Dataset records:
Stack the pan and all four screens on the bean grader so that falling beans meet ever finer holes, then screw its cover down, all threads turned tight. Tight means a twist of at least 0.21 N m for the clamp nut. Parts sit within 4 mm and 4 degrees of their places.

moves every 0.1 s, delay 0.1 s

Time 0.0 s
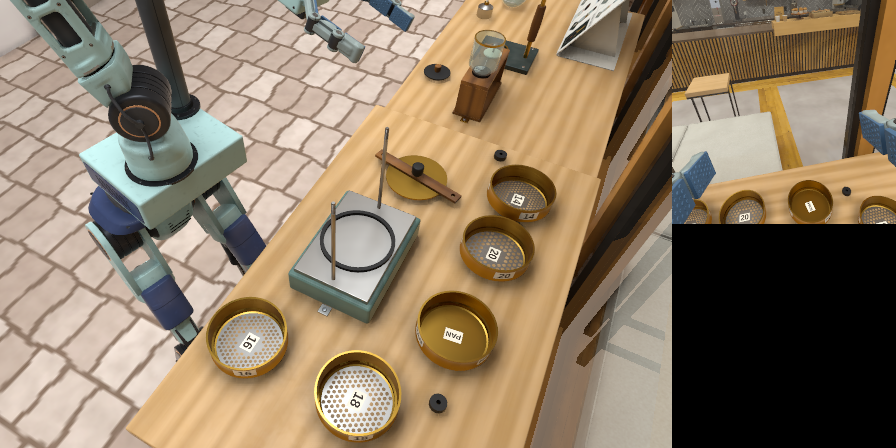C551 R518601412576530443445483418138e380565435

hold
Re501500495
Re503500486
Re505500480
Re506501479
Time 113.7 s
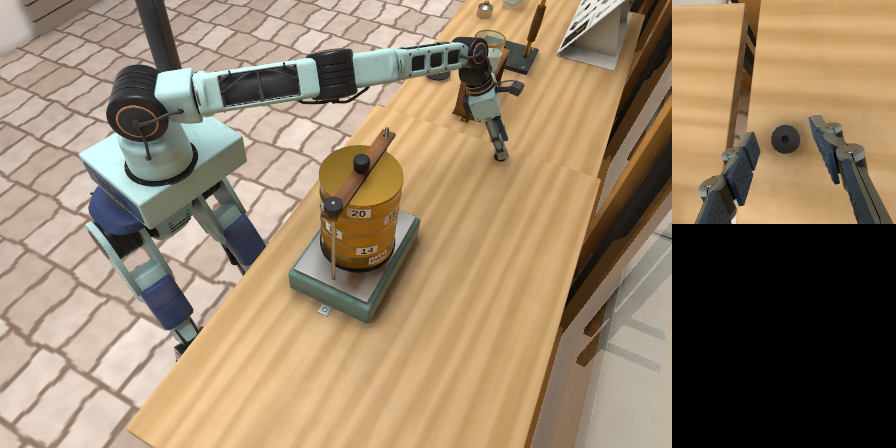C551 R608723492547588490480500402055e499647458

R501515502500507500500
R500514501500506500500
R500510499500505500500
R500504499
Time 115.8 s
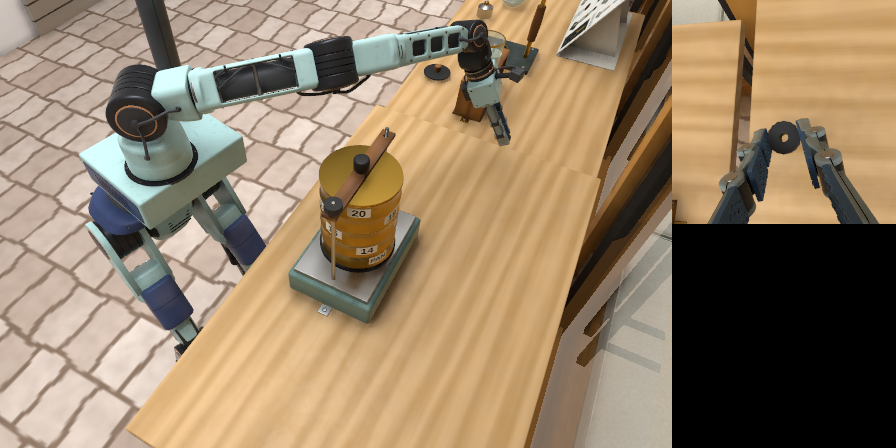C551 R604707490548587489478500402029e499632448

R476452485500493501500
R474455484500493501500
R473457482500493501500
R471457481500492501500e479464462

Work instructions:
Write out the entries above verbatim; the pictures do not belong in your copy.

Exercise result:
Stack the pan and all four screens on the bean grader so that falling beans meet ever finer holes, then screw its cover down, all threads turned tight. Tight means a twist of at least 0.21 N m for the clamp nut. Parts sit within 4 mm and 4 degrees of their places.

moves every 0.1 s, delay 0.1 s

Time 0.0 s
C551 R518601412576530443445483418138e380565435

hold
Re501500495
Re503500486
Re505500480
Re506501479
Time 113.7 s
C551 R608723492547588490480500402055e499647458

R501515502500507500500
R500514501500506500500
R500510499500505500500
R500504499
Time 115.8 s
C551 R604707490548587489478500402029e499632448

R476452485500493501500
R474455484500493501500
R473457482500493501500
R471457481500492501500e479464462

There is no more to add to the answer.